If you are on typescript for either the frontend or backend, graphql-codegen let's you make ts types out of the SDL which is neat.
Graphql should sit in front of one or more APIs. Using graphql as an API isn't really leveraging it's value.
Graphql isn't really a this or that proposition. It's more "this in front of that". Graphql's core proposition is this:
- provide a single schema query abstraction that sits in front of 1 or more interfaces
- the schema itself should absorb changes in the system it abstracts so it doesn't break consumers
- the graphql implementation abstracts coordination of parallel and nested calls to one or more locations and projections, ensures serial mutations.
Given that, whereas you can put that in front of a database or document store and treat it like an API, It's not designed to be an API. It functions more like an API gateway. It lacks features like granular validation and transactions, you have to write most of that yourself. Also, if you need to split your APIs at any point in the future, you'll be force to break consumers to do it, or spin another graphql in front that obfuscates the change.
A more paradigm appropriate approach is to build microservices (REST, gRPC, etc) and sit a graphql cluster in front of them to abstract away the complexity of interacting with them. The services provide the endpoints, and graphql provides the parallel coordination.
ltlian170243d@SortOfTested secretly ctrl+c-ing for future questions on this.
It should also be clear why my short answer will always be "I really like it, but if you should USE it really depends". Then I just cross my fingers and hope they don't ask me to elaborate.
I was answering this question a couple of months ago and brought up pagination as one of the challenges. They said "pagination is always a bit of a headache. In rest also".
No. Ha. Let me try again. I don't think we are quite on the same page (edit: bonus pun not intended) here. If one of your nested relations has a nested relation that can (read: should (read: must)) paginate, you absolutely need to investigate how this works in the graphql standard and if you are able and willing to implement it - let alone if it's worth dedicating time to it compared to rest.
I've worked on three graphql projects now and none of them landed on a good solution for it because it was addressed after the data models were established.
I should do a proper implementation of it as a personal project just to have something to point at for next time.
@SortOfTested well, that's all good and fine, saying I'd be under utilizing its capabilities. But from the way you make it sound GraphQL doesn't really save you any code, you keep the underlying (REST) API, and GraphQL just provides a nice interaction layer. I'm asking about using it vs REST, which from what it sounds like, I'm supposed to use GraphQL in conjunction with REST? This project isn't exactly a good candidate for microservices, so that's not a viable option...
Also, considering my API is going to be changing/evolving a lot while the project is in it's early stages, wouldn't GraphQL provide an easier way to handle those changes?

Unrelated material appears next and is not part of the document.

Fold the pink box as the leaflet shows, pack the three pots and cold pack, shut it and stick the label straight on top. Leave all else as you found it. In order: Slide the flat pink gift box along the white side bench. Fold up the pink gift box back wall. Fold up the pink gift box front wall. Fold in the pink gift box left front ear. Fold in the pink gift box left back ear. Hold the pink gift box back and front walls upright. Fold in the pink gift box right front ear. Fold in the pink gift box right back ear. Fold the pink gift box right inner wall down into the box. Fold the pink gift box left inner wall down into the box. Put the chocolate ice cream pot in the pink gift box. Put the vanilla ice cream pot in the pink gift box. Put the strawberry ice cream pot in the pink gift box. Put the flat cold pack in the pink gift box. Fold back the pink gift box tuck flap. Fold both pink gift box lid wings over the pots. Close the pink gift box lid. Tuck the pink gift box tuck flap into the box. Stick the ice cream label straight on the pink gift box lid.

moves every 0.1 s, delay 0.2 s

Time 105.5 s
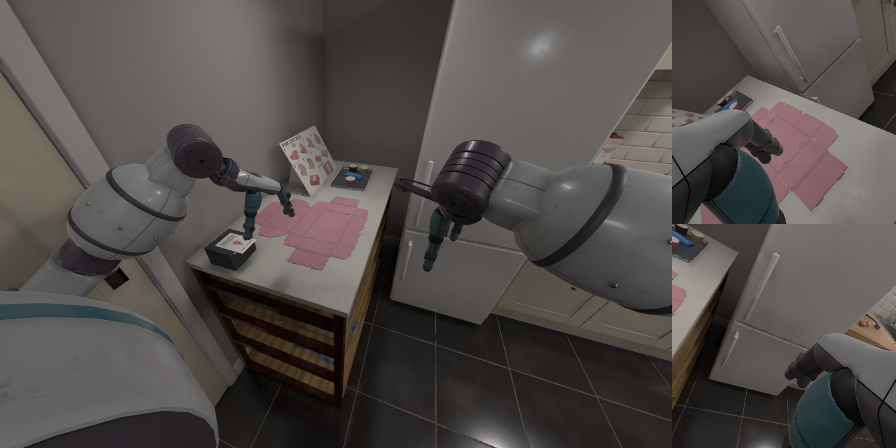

Yes, it's not an API mechanism, it's middleware. It's meant to go between N different APIs (of any type, soap, rest, gRPC, xmlrpc, etc etc) and make them appear as one thing to a consumer.
As far as easier goes, I can write a secured API in spring boot, micronaut or dotnetcore way faster than graphql. Graphql can, on the other hand, be largely generated from swagger. It's much harder to define from scratch, and it's dragons are many when you get beyond basic operations.